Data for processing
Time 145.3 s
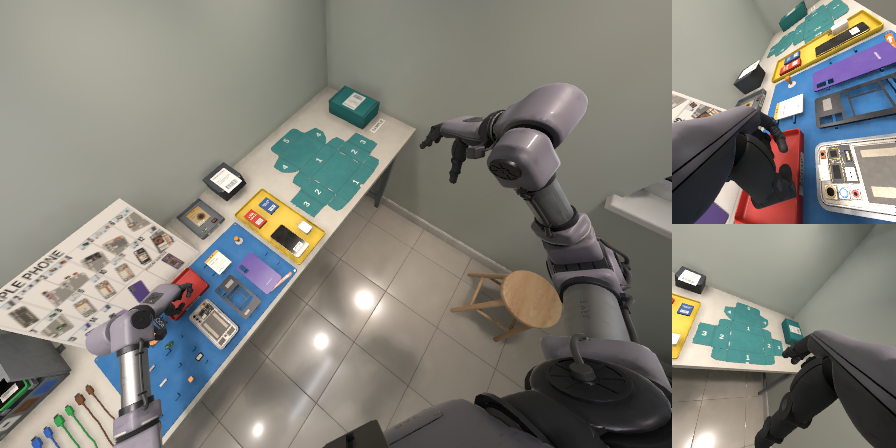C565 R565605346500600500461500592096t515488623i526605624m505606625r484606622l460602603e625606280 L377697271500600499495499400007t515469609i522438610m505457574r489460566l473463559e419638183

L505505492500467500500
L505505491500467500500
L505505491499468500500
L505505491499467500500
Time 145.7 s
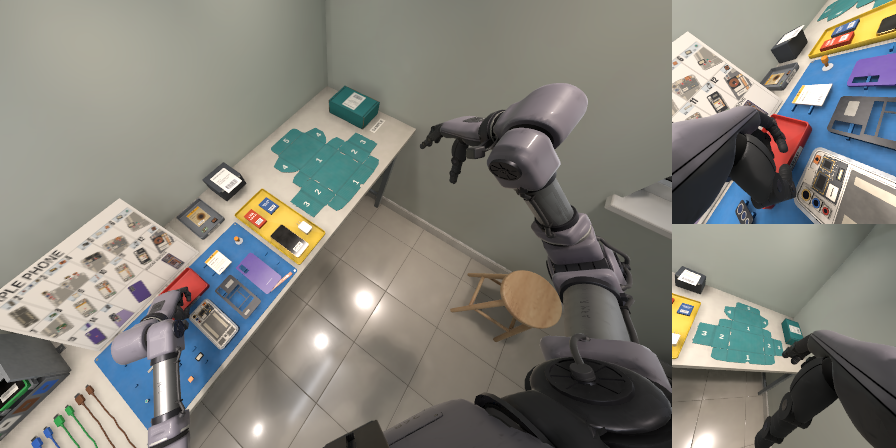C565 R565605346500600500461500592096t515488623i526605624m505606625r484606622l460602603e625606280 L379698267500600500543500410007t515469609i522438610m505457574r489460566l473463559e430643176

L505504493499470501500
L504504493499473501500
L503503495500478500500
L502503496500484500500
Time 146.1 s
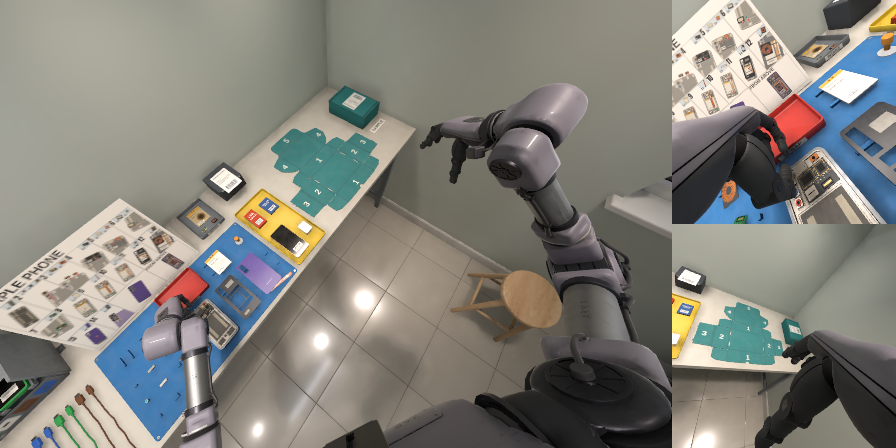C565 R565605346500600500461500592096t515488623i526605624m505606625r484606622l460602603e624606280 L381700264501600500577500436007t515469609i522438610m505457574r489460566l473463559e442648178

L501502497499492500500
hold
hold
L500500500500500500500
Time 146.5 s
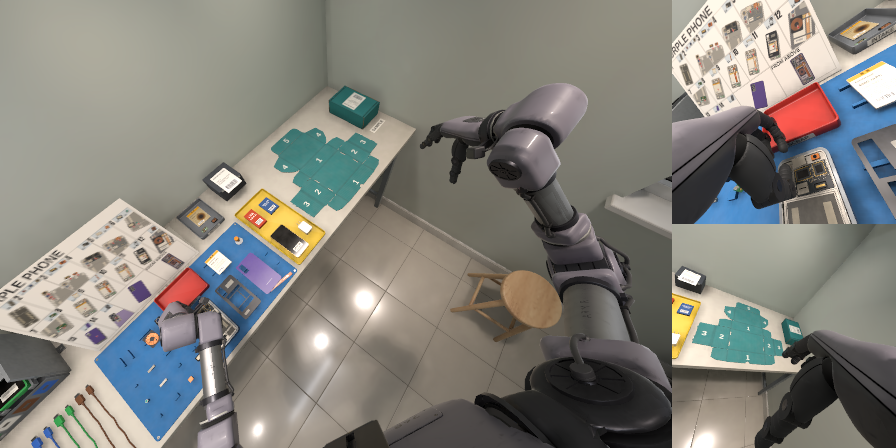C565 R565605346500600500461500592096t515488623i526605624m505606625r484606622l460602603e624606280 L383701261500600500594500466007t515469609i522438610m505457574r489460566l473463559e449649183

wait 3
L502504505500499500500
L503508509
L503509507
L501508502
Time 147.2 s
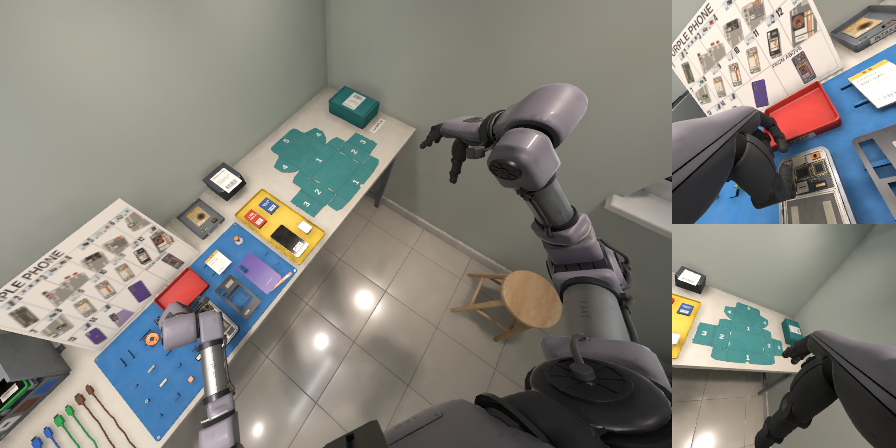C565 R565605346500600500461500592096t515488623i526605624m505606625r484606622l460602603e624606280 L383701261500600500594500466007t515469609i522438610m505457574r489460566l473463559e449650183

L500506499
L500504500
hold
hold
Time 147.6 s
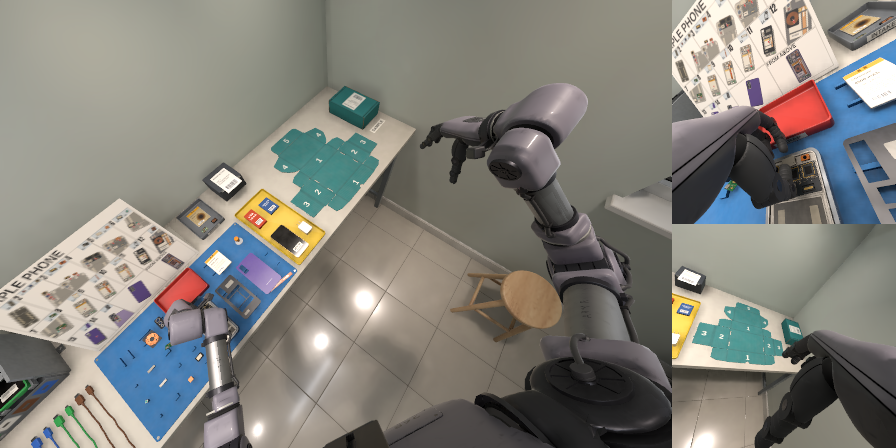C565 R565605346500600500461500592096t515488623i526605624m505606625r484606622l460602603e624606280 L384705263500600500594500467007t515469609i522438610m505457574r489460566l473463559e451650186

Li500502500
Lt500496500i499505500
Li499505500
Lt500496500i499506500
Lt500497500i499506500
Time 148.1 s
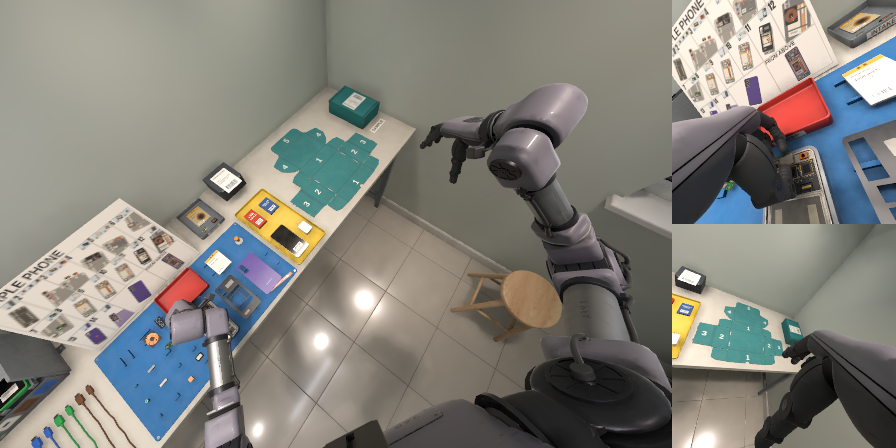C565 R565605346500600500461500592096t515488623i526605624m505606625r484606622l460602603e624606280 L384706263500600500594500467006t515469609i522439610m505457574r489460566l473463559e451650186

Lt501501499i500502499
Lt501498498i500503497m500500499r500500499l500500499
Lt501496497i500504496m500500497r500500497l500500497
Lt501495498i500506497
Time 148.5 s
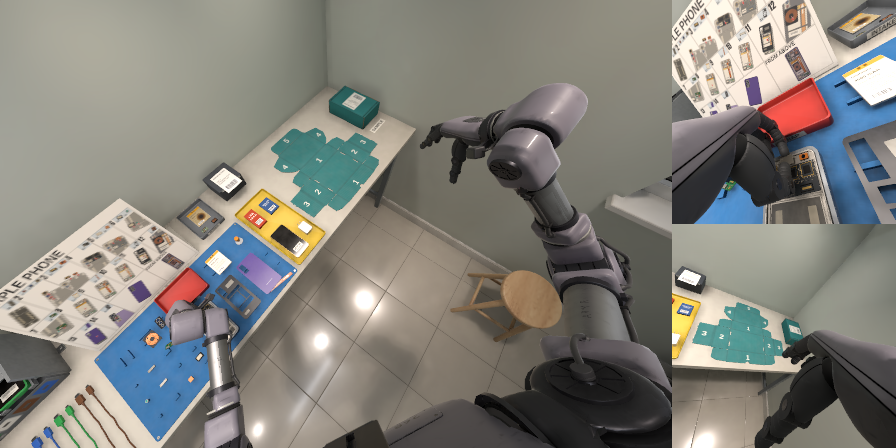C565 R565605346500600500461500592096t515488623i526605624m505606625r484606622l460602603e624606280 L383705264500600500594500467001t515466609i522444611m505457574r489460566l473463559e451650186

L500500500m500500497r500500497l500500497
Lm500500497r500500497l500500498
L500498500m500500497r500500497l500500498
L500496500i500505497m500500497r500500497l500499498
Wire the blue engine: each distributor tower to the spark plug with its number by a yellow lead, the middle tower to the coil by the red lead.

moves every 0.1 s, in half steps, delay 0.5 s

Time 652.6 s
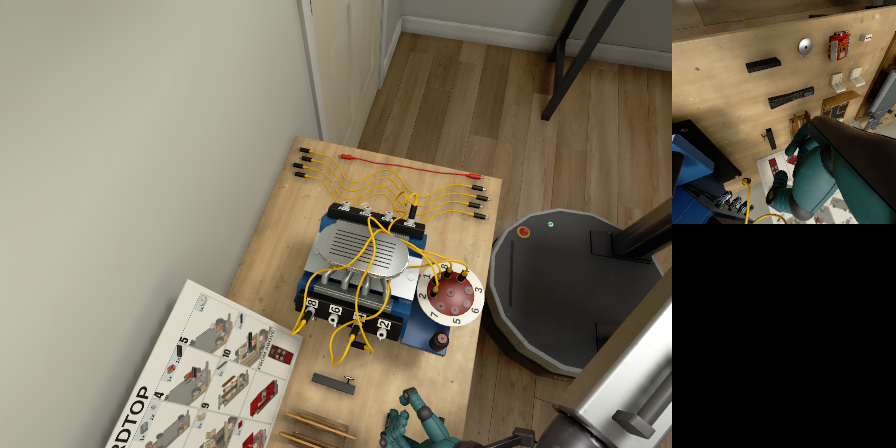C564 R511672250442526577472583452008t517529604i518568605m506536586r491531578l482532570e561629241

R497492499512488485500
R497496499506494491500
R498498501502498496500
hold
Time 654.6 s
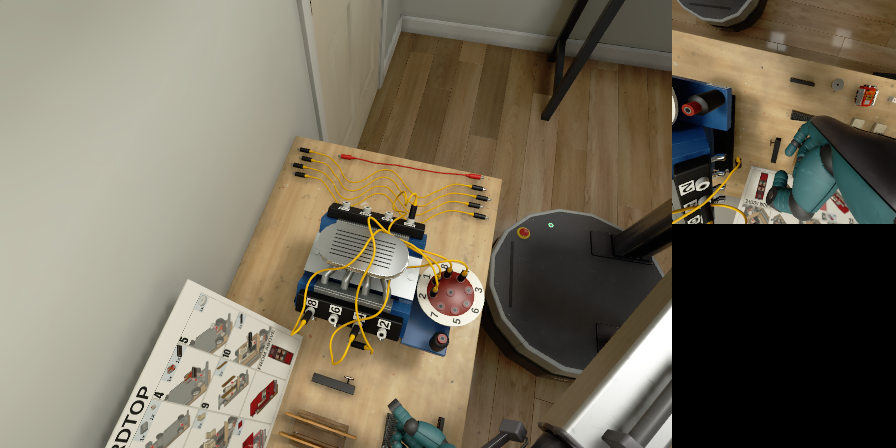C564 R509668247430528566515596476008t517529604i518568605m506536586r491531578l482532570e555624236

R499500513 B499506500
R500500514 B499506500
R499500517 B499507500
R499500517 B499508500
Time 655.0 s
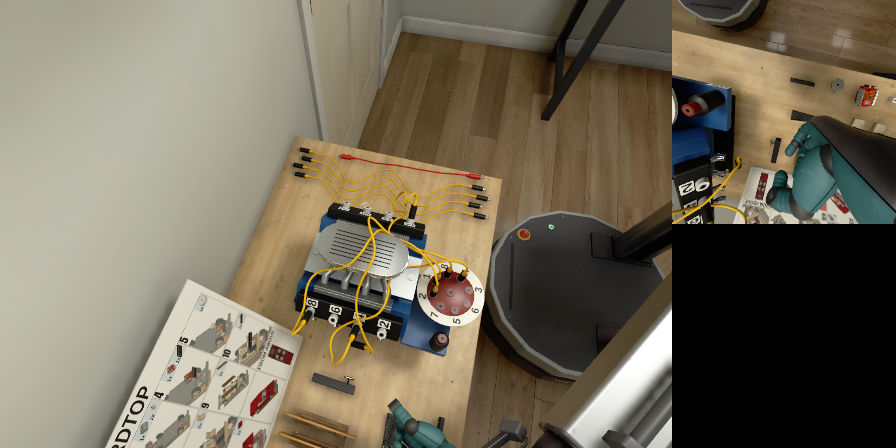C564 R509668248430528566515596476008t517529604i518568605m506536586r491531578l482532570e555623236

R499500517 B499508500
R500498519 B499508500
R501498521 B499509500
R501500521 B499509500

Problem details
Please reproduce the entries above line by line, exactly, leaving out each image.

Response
Time 145.3 s
C565 R565605346500600500461500592096t515488623i526605624m505606625r484606622l460602603e625606280 L377697271500600499495499400007t515469609i522438610m505457574r489460566l473463559e419638183

L505505492500467500500
L505505491500467500500
L505505491499468500500
L505505491499467500500
Time 145.7 s
C565 R565605346500600500461500592096t515488623i526605624m505606625r484606622l460602603e625606280 L379698267500600500543500410007t515469609i522438610m505457574r489460566l473463559e430643176

L505504493499470501500
L504504493499473501500
L503503495500478500500
L502503496500484500500
Time 146.1 s
C565 R565605346500600500461500592096t515488623i526605624m505606625r484606622l460602603e624606280 L381700264501600500577500436007t515469609i522438610m505457574r489460566l473463559e442648178

L501502497499492500500
hold
hold
L500500500500500500500
Time 146.5 s
C565 R565605346500600500461500592096t515488623i526605624m505606625r484606622l460602603e624606280 L383701261500600500594500466007t515469609i522438610m505457574r489460566l473463559e449649183

wait 3
L502504505500499500500
L503508509
L503509507
L501508502
Time 147.2 s
C565 R565605346500600500461500592096t515488623i526605624m505606625r484606622l460602603e624606280 L383701261500600500594500466007t515469609i522438610m505457574r489460566l473463559e449650183

L500506499
L500504500
hold
hold
Time 147.6 s
C565 R565605346500600500461500592096t515488623i526605624m505606625r484606622l460602603e624606280 L384705263500600500594500467007t515469609i522438610m505457574r489460566l473463559e451650186

Li500502500
Lt500496500i499505500
Li499505500
Lt500496500i499506500
Lt500497500i499506500
Time 148.1 s
C565 R565605346500600500461500592096t515488623i526605624m505606625r484606622l460602603e624606280 L384706263500600500594500467006t515469609i522439610m505457574r489460566l473463559e451650186

Lt501501499i500502499
Lt501498498i500503497m500500499r500500499l500500499
Lt501496497i500504496m500500497r500500497l500500497
Lt501495498i500506497
Time 148.5 s
C565 R565605346500600500461500592096t515488623i526605624m505606625r484606622l460602603e624606280 L383705264500600500594500467001t515466609i522444611m505457574r489460566l473463559e451650186

L500500500m500500497r500500497l500500497
Lm500500497r500500497l500500498
L500498500m500500497r500500497l500500498
L500496500i500505497m500500497r500500497l500499498
Wire the blue engine: each distributor tower to the spark plug with its number by a yellow lead, the middle tower to the coil by the red lead.

moves every 0.1 s, in half steps, delay 0.5 s

Time 652.6 s
C564 R511672250442526577472583452008t517529604i518568605m506536586r491531578l482532570e561629241

R497492499512488485500
R497496499506494491500
R498498501502498496500
hold
Time 654.6 s
C564 R509668247430528566515596476008t517529604i518568605m506536586r491531578l482532570e555624236

R499500513 B499506500
R500500514 B499506500
R499500517 B499507500
R499500517 B499508500
Time 655.0 s
C564 R509668248430528566515596476008t517529604i518568605m506536586r491531578l482532570e555623236

R499500517 B499508500
R500498519 B499508500
R501498521 B499509500
R501500521 B499509500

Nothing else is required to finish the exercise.